Sesuai memenuhi undangan terkait laporannya, IB menerangkan kronologi kejadian yang dialami.
” Selasa, tanggal 9 Desember kemarin saat anak menjemput istri, jarak 200 meter lokasi kerja yakni tepatnya di Desa Purworejo di dekat kandang ayam pak Ompong dihadang 2 petugas dari finance dan menyampaikan agar istri saya ikut ke kantor untuk dititipi surat rekom karena jika ada surat rekom kendaraan tidak akan ditarik”.
“Namun sampai di finance yang berada di Jl. Kalimantan istri saya disodori sebuah dokumen berisi serah terima dengan sukarela dan dengan terpaksa ditandatangani istri saya namun setelah tandatangan disuruh pulang dan kendaraan ditahan”, terangnya.
Selanjutnya keesokan harinya, IB mendatangi kantor finance yang berada di Jl. Kalimantan untuk melakukan klarifikasi.

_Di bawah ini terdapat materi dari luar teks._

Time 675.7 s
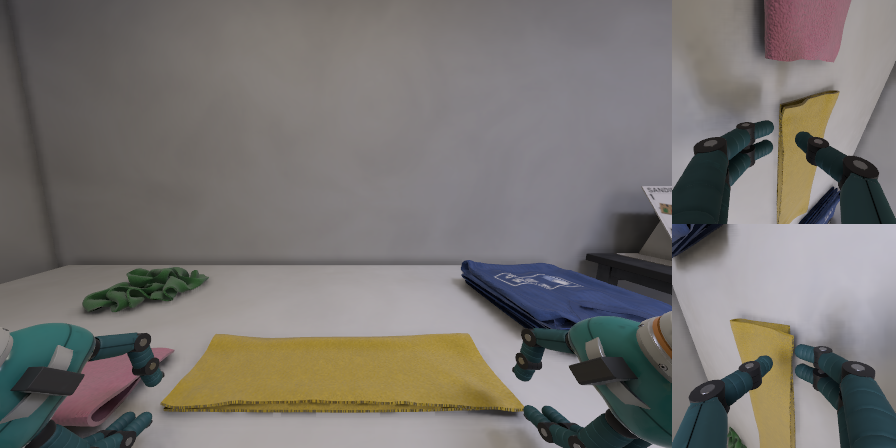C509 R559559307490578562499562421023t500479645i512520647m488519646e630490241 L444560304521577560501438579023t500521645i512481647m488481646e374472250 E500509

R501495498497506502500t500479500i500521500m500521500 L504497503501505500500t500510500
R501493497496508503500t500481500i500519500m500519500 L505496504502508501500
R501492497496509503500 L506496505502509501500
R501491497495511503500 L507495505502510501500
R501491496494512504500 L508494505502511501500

“Saat saya klarifikasi pihak finance menerangkan jika kendaraan bisa saya ambil kalau membayar 2 kali angsuran, karena saya hanya siap uang 1 kali angsuran akhirnya ditolak dan karena merasa janggal saya minta salinan surat tapi tidak dikasih”.

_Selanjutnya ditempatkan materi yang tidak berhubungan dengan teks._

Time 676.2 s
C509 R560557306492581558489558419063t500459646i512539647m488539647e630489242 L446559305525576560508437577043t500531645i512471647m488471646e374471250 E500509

IB juga menerangkan jika selama ini tidak pernah menerima surat peringatan secara tertulis, cuma pernah diingatkan oleh petugas secara langsung jika angsuran waktunya membayar.

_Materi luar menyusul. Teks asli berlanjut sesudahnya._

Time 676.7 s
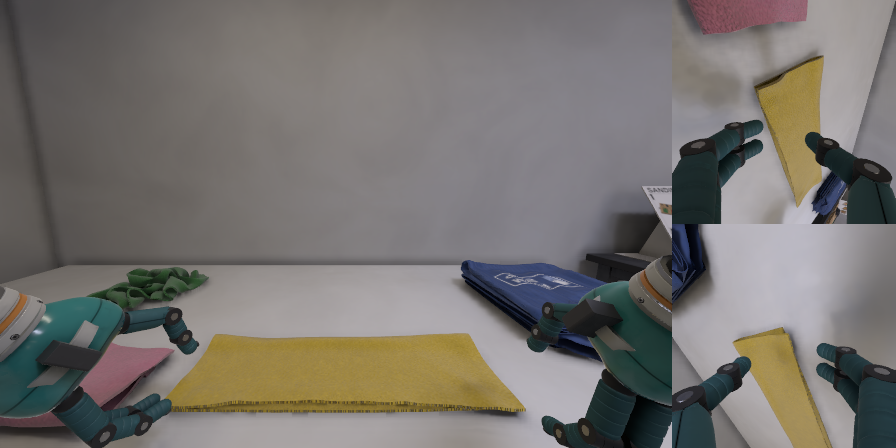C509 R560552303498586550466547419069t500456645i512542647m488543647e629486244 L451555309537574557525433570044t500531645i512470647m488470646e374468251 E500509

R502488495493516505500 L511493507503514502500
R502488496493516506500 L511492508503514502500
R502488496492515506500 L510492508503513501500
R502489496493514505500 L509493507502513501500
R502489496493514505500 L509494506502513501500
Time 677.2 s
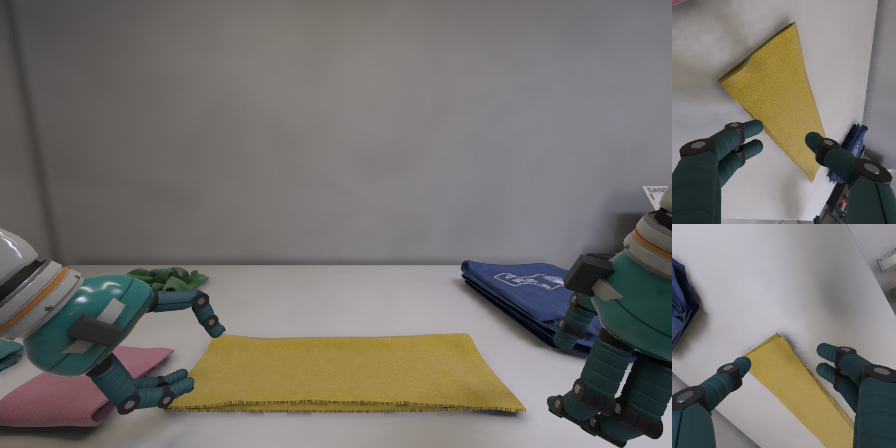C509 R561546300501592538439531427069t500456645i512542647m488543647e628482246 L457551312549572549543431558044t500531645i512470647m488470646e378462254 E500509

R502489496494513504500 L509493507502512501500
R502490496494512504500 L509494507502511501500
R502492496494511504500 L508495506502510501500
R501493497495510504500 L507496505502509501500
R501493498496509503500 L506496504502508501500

“Saya membuat laporan ini dengan tujuan sebagai upaya hukum karena merasa adanya ketidakadilan dari pihak finance, dan saya berharap agar keadilan bisa ditegakkan dan nantinya keputusan sesuai dengan harapan”, tambahnya. (Tim)
Dengan kronologis bahwa pengadu adalah pihak yang namanya tercantum dan sah sebagai Debitur atau puhak dalam perjanjian pembiayaan sepeda motor di PT Federal Internasional Finance (FIF) adapun uang menjadi obyek pembiayaan adalah sepeda motor merk Honda Beat warna putih No Rangka :MHuME12 RK 124280 No Mesin: JMEIE 1125777 No Polisi AG 4729 KCU Tahun pembuatan 2024.kemudian pada hari selasa 9 Desember 2025 sekitar pukul 16.00 WIB sepeda motor digunakan oleh anak Pengadu yang bernama M Pandu Firdaus untuk menjemput istri pengadu Siti RubitatYang bekerja di peternakan ayam petelur di desa Purworejo Kec Sanankulon Kab Blitar. Saat perjalanan pulanh sekitar 200 meter dari tempat kerja anak istri mengadu dihadang oleh 2 orang mengaku petugas dari PT FIF tanpa menunjukkan surat tugas ataupun identitas resmi.Kedua orang tersebut membujuk dan menipu dengan rangkaian kebohongan dengan mengatakan kepada istri pelapor.”bu monggo ikut kami sebentar saja paling 10 menit kami mau titip surat rekom untuk bapak di rumah agar motor sewaktu-waktu dipakai tidak di tarik dijalan
Dengan perasaan takut,tertekan bercampur aduk akhirnya istri pengadu dan anak bersedia diajak ke kantor PT FIF yang beralamat di jalan Kalimantan No 102 Kel Karangtengah Kec Sananwetan Kota Blitar sesampai di kantor tersebut istri pengadu diminta menandatangani sebuah dokumen berupa berita acara penyerahan barang secara sukarela perjanjian pembiayaan syariah tanpa diberikan penjelasan dan tanpa didampingi oleh pengadu selaku debitur dan saat itu juga tidak didampingi pengadu selaku debitur dan saat itu juga tidak diberikan saljnan perjanjian pembiayaan .Setelah dokomen tersebut di tandatangani sepeda motor milik pengadu langsung di tahan dan dikuasai yang mengaku sebagai penerima kendaraan dan istri pengadu di suruh pulang
Kemudian keesokan harinya pengadu datang ke Kantor PT FIF untuk mengurus sepeda motor tersebut dan meminta salinan perjanjian kreditnya namun tidak diberikan dan pengadu juga sempat menanyakan identitas orang yang bertandatangan dalam dokumen berita acara penyerahan barang secara sukarela penjanjian pembiayaan syariah nmun pihak PT FIF tidak mengakui bahwa orang tersebut adalah karyawannya sehingga adanya kejadian ini pengadu menduka adanya tindak pidana penipuan atau penggunaan surat palsu dan melaporkannya pada pihak berwajib.